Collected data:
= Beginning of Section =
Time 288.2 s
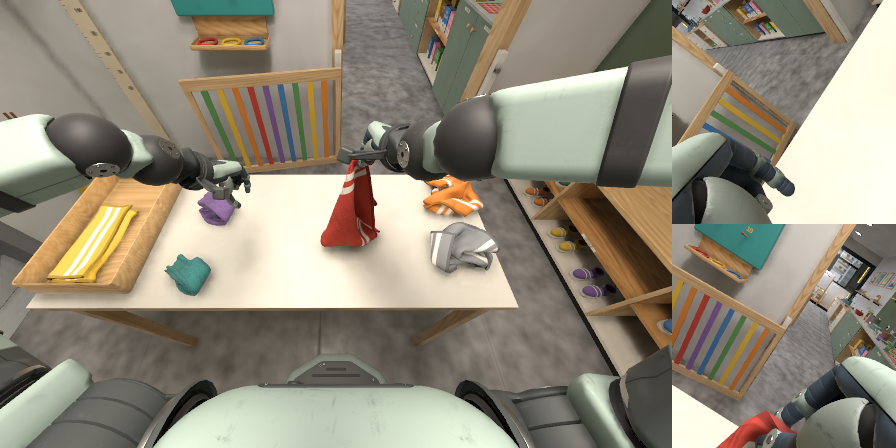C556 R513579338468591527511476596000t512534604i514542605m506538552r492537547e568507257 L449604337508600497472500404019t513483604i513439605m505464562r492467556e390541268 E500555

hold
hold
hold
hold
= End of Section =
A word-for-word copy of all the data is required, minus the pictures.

Time 288.2 s
C556 R513579338468591527511476596000t512534604i514542605m506538552r492537547e568507257 L449604337508600497472500404019t513483604i513439605m505464562r492467556e390541268 E500555

hold
hold
hold
hold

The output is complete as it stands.